Pour beaucoup de parents, et de mères en particulier, voir ses enfants quitter le nid familial est un déchirement. Après tant d’années passées à les dorloter et à faire passer leurs besoins avant les nôtres, il est temps de les laisser voler de leurs propres ailes. Et pour nous, de reprendre notre vie en main ! Béatrice Copper-Royer, psychologue clinicienne et auteur de « Le jour où les enfants s’en vont » (Albin Michel) nous donne des clefs pour adoucir ce cap parfois compliqué.
Pourquoi appréhende-t-on souvent que les enfants quittent la maison ?
C’est un virage, un tournant, que l’on aborde notamment au départ de l’aîné (et même si l’on a encore d’autres enfants à la maison). Cela nous projette dans un avenir différent, plus exclusivement tourné vers eux. C’est aussi une page qui se tourne, la fin d’un cycle : jusqu’ici, l’organisation était bien rodée ; maintenant, c’est l’inconnu, les repères changent. Il va falloir tout remettre en question. Pour certaines femmes en particulier, le sentiment de vide et d’inutilité peut être très fort (c’est ce que l’on appelle le syndrome du nid vide). On peut qualifier cela de baby-blues à retardement !
Comment le vit-on en tant que mère ?
Cela va de la petite déprime passagère à la vraie crise existentielle de milieu de vie… Cette étape symbolique a des répercussions différentes selon le contexte dans lequel elle s’inscrit.
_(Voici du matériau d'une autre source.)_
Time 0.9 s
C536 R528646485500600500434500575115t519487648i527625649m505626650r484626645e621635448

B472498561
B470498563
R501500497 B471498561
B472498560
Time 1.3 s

Les mères au foyer, qui ont tout misé sur la maternité, se retrouvent forcément les plus dépourvues. C’est plus simple quand on est encore en activité professionnelle, engagée dans une vie de couple harmonieuse.
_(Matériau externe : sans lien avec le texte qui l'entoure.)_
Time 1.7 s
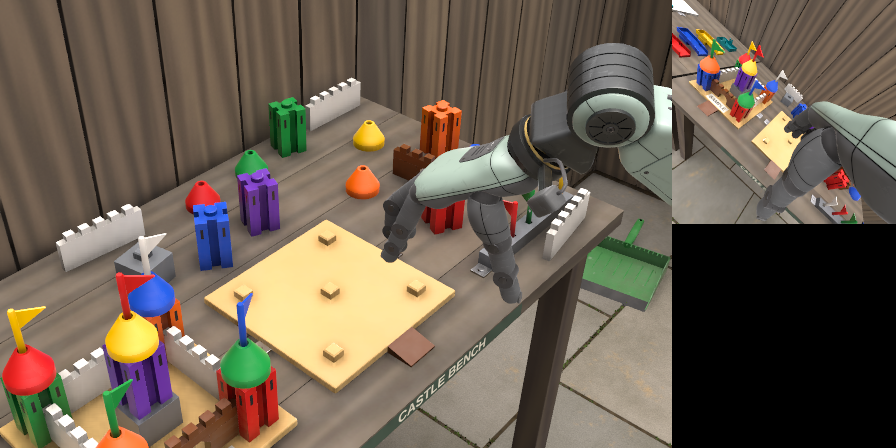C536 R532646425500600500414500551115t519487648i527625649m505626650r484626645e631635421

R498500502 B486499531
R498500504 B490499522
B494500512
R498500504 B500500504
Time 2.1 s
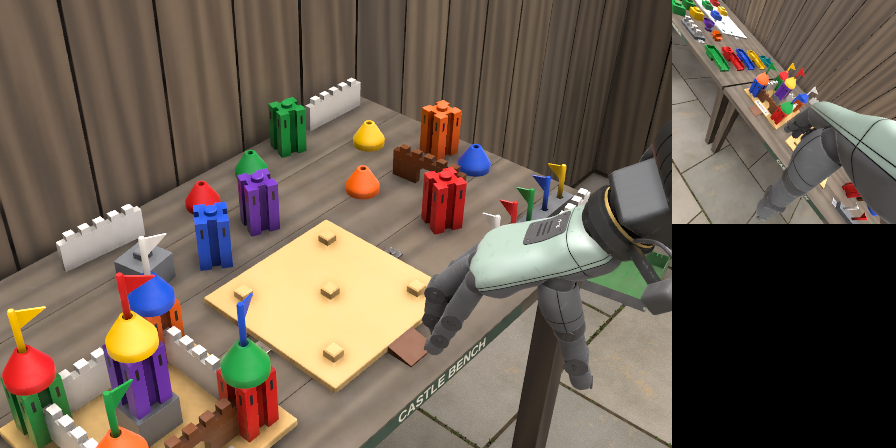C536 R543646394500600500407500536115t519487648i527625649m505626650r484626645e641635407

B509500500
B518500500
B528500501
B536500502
Justement, qu’est-ce que cela représente pour le couple ?
Beaucoup de changements ! On se retrouve l’un face à l’autre, obligés de se redécouvrir, de mettre en place un nouveau fonctionnement. Il y a parfois des heurts car chacun avait pris ses habitudes de son côté. C’est aussi l’heure d’affronter certains problèmes que le tourbillon dans lequel nous entraînent les enfants avait contribué à masquer. Maintenant, le couple a toute la place : il doit retrouver ses marques à deux.
Quelles sont nos inquiétudes quand sonne l’heure du départ ?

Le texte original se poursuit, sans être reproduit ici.